Exemple: With $S_4$, $\sigma = (123), \sigma'=(124)$. We are looking for $\tau \in S_4$ s.t. $(234)= \tau (123) \tau^{-1}$ and $\tau = (1243)$
So here we are asked to prove that $ \forall \sigma, \sigma' \in A_n \Rightarrow \exists \tau \in A_n$ s.t. $ \sigma' = \tau \circ \sigma \circ \tau^{-1}$.
2-
Now let's chose $\sigma = (a;b;c), \sigma'=(d;e;f) ; a,b,c,d,e,f \in \left \{1;2;...;n \right \}$ any 3-cycles in $A_n$.
Because we know that in $S_n$ it is verify $\sigma \circ ( a; b ) \circ \sigma^{-1}= (\sigma(a); \sigma (b) )$. On an other side we have $(a;b;c)=(a;b)(b;c)$.
Hence we can writte $ \tau \circ (a;b;c) \circ \tau^{-1} = \tau \circ (a;b) \circ (b;c) \circ \tau^{-1} = \tau \circ (a;b) \circ \tau^{-1} \circ \tau \circ (b;c) \circ \tau^{-1} = (\tau(a); \tau(b)) \circ (\tau(b); \tau(c))= (\tau(a); \tau(b); \tau(c) ) $.
3-
Thus it is easy to define $ \tau(a) = d , \tau(b)=e, \tau(c)=f $, hence we have shown that for every $ \sigma, \sigma'$ of 3 cycles we can define a $\tau$ such that $ \sigma ' = \tau \sigma \tau^{-1}$. And this $\tau$ is of the form thus it is in $A_n$
Q.E.D.
4-
- For $n=3 \Rightarrow A_3= \left \{ (123);(132) \right \} $ thus it is obvious that there isn't even enough elements in $A_3$ in order to be able to writte $ \sigma' = \tau \sigma \tau^{-1} $ with $ \sigma , \tau , \sigma' \in A_3 $ (all of them differentes permutations).
- For $n=4$ we have that the only permutation that sent $(123)$ to $(2;1;3)$ is $(1;2) \notin A_4 $
I have a doubt concerning my conclusion in "-3" is it correct? Mostly because I don't see where we use the fact that $n \geq 5$ in my answer (so it seems to be correct for all $n$) But this is not the case.
Thank for your help.
Below an explanation on why my prove is only correct for $n \geq 5$ .
i-
In my prove above in part "-3" I say that a permutation $\tau$ that solves this question has to verify $(\tau(a)=d; \tau(b)=e; \tau(c)=f )$ and the other elements of $S_n$ are unchanged but basically in $S_n$ there is $(n-3)!$ permutation that satisfy this condition, but by the question the permutation HAS to be too in $A_n$ that means that the correct permutation has to have an even number of permutation.
ii-
If $\tau \in A_n $ all ready so we have finished.
But if $\tau \notin A_n$ this means that $\tau$ contains an odd number of permutation.
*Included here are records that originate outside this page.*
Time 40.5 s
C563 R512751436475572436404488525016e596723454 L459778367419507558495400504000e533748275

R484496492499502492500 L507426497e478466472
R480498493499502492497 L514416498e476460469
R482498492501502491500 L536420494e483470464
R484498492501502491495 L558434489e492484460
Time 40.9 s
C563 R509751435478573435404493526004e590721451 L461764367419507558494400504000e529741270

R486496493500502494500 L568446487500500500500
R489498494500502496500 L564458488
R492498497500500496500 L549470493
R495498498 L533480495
We can build an other valid permutation $\tau'$ this way $\tau' = (i;j) \circ \tau $ with $i,j \in S_n - \left \{ d;e;f \right \} $. Hence has we ve had an other permutation to $\tau$ the number of permuation is now even $ \Rightarrow \tau' \in A_n$. Moreover as $\tau'$ does not affect the 3-cycle permutation this does not modify the rest of our prove.
iii-
Now note that in the case of $n=3,4$ there is a unique permutation in $S_n$ satisfying the condition in "3-" in my question above (indeed $(4-3)!=1=(3-3)!$).
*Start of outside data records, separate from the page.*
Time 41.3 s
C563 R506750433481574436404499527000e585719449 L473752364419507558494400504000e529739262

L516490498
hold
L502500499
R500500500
And obviously in order for $ \sigma $ to be in $A_n$ in the case of $n=3$ or $n=4$ we have that this unique permutation has to be a 3-cycle because in the other case we can not "correct" this unique permutation as we ve explained in "ii-" by the pigeon hole principle .
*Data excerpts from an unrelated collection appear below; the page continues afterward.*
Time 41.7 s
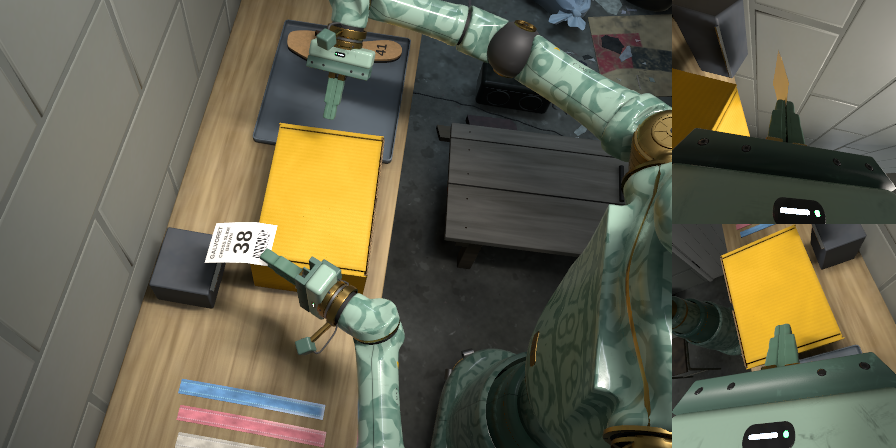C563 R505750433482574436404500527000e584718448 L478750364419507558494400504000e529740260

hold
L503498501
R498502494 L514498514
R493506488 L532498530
Exemple: As we explained only the permutatio $(12)$ verifies $(213)=(123)(12)(123)^{-1}$. Now obviouslt $(12) \notin A_n$ but we cannot correct $(12)$ by linking it with an other permutation $(i;j)$ because those $i,j$ should have to verify $i,j \neq 1,2,3 $ but still $i,j \in \left \{ 1,2,3,4 \right \} $ and this is not possible.